Now, nephrotoxicity. Hey, there's our signal again. The 60 second overview.
Look at the bold there: antibiotics, ACE inhibitors, NSAIDs,
radiocontrast media, lithium salts and chemotherapy.
Okay, that would be the first pass through that you would take a look at that.
So, we got the names listed for you there,
but you're gonna have to come back and really review this.
You make sure that you have those names rock solid.
Now, how will I evaluate kidney function?
Take a look at this, you're learning way more than just pharmacology here.
We're gonna teach you how to keep patients safe in different body systems.
So, you know whether you're in a patho question,
whether you're in a physiological adaptation question,
whatever you're in, you need to know how to evaluate kidneys.
So, watch down there, it says "watch for".
You see that red box, that's another clue to you.
We're gonna be looking for elevated serum creatinine.
That's a sign that the kidneys are struggling.
Elevated BUN, that's a sign that kidneys are struggling.
So, you've got the normal levels there for you.
And you're welcome. Just kidding.
I know it's so frustrating in nursing school because every text book, every class,
and sometimes, it felts like every faculty looks at a different range as being normal.
Okay, that's true. So, you gotta Elsa that, you know what the means?
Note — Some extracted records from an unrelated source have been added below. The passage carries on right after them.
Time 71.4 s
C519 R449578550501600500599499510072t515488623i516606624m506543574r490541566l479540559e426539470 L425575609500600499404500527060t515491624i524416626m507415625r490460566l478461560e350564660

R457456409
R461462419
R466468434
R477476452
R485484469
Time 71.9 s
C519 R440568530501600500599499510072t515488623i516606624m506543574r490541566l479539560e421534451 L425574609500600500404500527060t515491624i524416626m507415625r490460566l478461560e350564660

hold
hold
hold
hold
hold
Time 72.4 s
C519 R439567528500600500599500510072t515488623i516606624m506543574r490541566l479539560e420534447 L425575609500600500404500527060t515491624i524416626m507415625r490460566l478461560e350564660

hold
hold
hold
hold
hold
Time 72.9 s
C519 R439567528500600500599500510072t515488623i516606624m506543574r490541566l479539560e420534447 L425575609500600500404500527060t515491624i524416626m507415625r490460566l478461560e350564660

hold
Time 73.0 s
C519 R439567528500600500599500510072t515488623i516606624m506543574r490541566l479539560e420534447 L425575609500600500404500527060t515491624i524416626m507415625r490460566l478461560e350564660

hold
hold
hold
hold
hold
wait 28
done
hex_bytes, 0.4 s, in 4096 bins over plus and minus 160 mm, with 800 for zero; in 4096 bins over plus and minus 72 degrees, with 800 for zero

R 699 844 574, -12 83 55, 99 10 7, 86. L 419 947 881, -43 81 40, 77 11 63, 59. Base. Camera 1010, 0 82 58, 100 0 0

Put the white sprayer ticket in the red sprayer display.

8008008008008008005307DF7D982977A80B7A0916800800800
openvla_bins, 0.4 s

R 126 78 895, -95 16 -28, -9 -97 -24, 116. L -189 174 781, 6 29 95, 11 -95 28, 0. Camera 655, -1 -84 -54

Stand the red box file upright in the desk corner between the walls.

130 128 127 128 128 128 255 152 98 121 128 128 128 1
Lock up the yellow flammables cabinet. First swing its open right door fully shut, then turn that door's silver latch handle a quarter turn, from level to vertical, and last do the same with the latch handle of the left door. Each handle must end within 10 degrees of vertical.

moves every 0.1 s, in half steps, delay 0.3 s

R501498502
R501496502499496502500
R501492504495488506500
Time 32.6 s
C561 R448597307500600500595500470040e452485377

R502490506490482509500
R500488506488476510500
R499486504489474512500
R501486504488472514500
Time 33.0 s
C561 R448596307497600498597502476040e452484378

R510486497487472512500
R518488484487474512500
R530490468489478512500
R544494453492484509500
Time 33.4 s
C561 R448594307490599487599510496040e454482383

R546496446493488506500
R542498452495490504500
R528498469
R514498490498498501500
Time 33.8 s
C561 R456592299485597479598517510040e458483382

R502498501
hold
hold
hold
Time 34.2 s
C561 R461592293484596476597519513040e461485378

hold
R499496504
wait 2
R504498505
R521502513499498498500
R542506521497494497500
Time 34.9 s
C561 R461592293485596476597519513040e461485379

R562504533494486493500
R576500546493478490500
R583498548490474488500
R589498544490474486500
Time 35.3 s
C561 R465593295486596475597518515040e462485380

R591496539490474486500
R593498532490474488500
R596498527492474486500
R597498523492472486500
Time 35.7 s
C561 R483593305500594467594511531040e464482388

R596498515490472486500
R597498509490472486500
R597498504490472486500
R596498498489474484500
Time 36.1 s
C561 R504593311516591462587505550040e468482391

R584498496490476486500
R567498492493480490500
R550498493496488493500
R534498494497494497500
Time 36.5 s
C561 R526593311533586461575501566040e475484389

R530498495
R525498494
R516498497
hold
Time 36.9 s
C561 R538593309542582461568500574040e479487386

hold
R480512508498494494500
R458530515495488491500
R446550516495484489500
Let it go.
I've put a nice general range in here
but if you already have a very specific one memorized, go with that.
Because it's hard to relearn simple numbers like that.
But I also wanna give you a heads up for practice.
When you are in practice, every laboratory has different exact results.
Now, they'll post them with your patients results,
but keep that mind, whatever you're looking in evaluating lab work,
you need to know what that particular lab sees as normal.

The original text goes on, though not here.